Richard Wahl. La monadologie et l’harmonie préétablie du professeur Bilfinger dans leurs rapports avec les doctrines de Leibnitz et de Wolf (2 articles). — Bilfinger, né en 1693, à Cannstadt, introduisit à Tübingue la philosophie de Leibnitz et de Wolf. Ludovici l’appelle le plus marquant des wolfiens ; Lambert dit qu’il a sur beaucoup de points rendu plus de services à la philosophie wolfienne que Wolf lui-même ; Wolf en fait un très grand cas. Ses écrits eurent du succès : l’ouvrage intitulé de Harmonia animi et corporis præstabilita commentatio hypothetica eut trois éditions en fort peu de temps ; les Dilucidationes philosophicæ de Deo, anima humana, mundo et generalibus rerum affectionibus eurent quatre éditions successives ; il en fut fait des abrégés ; ce livre fut traduit et beaucoup lu à l’étranger. Cependant plusieurs des anciennes histoires de la philosophie ne mentionnent pas une seule fois Bilfinger ; d’autres, comme celles de Buhle, d’Eberstein, de Sigwart, le dépeignent sous des couleurs si générales et si peu vivantes qu’on n’a aucune idée ni de lui ni de son œuvre. Les nouveaux historiens ne le traitent pas beaucoup mieux.

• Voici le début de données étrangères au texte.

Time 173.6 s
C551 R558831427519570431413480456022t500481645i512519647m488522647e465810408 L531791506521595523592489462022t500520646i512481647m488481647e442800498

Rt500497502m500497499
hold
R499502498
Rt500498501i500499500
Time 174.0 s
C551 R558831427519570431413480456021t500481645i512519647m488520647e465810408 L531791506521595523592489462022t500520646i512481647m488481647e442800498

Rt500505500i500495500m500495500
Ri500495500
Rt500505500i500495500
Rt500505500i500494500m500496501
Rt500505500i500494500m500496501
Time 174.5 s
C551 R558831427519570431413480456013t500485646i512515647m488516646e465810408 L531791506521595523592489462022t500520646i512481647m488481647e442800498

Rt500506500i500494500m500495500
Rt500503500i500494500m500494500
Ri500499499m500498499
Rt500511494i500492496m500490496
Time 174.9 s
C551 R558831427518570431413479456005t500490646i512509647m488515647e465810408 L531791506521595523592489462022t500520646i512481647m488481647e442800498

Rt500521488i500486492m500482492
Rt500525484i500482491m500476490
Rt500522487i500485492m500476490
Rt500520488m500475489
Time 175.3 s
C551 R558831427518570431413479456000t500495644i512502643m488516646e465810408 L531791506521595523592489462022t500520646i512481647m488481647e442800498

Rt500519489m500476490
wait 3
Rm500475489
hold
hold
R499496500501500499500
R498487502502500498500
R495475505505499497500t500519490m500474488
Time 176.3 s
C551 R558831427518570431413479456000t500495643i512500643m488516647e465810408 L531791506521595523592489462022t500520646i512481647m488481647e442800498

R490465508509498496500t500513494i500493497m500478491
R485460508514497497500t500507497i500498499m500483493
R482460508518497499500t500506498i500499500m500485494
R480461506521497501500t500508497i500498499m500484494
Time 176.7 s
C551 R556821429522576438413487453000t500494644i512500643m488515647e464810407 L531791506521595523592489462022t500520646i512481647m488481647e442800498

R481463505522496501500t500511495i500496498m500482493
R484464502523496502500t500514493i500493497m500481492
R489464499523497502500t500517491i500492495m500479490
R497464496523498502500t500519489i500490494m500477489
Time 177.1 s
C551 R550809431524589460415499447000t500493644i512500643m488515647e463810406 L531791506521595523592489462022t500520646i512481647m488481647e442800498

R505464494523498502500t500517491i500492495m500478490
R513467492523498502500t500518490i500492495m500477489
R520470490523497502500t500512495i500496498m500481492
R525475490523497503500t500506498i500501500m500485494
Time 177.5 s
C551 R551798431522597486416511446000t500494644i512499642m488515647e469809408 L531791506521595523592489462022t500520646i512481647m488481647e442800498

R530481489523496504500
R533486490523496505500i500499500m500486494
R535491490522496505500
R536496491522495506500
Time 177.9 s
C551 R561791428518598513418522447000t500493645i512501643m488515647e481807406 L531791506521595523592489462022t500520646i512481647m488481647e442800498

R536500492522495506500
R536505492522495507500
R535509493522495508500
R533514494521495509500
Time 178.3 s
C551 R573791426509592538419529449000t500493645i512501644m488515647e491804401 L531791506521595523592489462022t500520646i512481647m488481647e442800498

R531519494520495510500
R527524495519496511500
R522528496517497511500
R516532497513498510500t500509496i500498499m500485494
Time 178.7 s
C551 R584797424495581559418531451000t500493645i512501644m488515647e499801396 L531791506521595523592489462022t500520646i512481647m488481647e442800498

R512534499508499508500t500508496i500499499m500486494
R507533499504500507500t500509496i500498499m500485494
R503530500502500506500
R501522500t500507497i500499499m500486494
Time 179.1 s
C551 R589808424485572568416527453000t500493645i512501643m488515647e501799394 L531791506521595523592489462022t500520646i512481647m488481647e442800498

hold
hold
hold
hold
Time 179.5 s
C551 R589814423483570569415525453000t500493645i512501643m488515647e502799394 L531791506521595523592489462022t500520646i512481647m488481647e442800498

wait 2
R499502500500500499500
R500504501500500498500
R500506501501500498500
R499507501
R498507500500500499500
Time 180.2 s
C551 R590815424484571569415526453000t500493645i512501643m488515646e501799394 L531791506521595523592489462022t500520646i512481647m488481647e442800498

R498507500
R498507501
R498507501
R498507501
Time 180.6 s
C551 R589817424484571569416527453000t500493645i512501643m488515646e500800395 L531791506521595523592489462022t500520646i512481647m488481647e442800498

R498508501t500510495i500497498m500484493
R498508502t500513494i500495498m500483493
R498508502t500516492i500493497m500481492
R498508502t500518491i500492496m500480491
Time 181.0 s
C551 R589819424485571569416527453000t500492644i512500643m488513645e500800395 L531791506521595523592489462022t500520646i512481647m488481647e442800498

On peut montrer l’importance de Bilfinger dans l’histoire de la philosophie en faisant connaître sa monadologie et sa doctrine de l’harmonie préétablie. Selon Bilfinger, les éléments des corps sont des êtres simples, indivisibles, inétendus ; ils n’ont ni figure, ni grandeur, ni forme, ni poids. Les esprits sont aussi des êtres simples, indivisibles, inétendus. Comment dès lors distinguer les corps et les esprits ? Dans la Commentatio hypothetica, Bilfinger affirme que cette distinction est tout interne : pour les monades inférieures, la représentation de la pluralité extérieure est aussi faible que celle de l’homme qui dort sans rêver ; pour les monades unies à un corps organisé, il y a des représentations claires à côté des représentations obscures ; pour les esprits finis, il y a, outre les représentations obscures et claires, des représentations distinctes. Toutes ces représentations se développent d’après un principe interne qu’on pourrait appeler la force (Kraft) et caractériser par l’effort (Trieb), intermédiaire entre la puissance et l’acte. On croit d’abord être en présence d’une reproduction pure et simple des idées de Leibnitz. On se tromperait cependant en l’affirmant. Bilfinger n’accepte ni la loi de l’analogie, ni la loi de la continuité sur lesquelles repose essentiellement la monadologie de Leibnitz ; il établit entre les êtres des différences de nature et non de degré, il rompt la continuité ; il maintient l’hétérogénéité des substances corporelles et des substances spirituelles ; il n’a pas épuisé le riche contenu des pensées de Leibnitz. D’un autre côté, Wolf dit souvent que les pensées de Bilfinger sont tout à fait les siennes, mais il n’en est rien.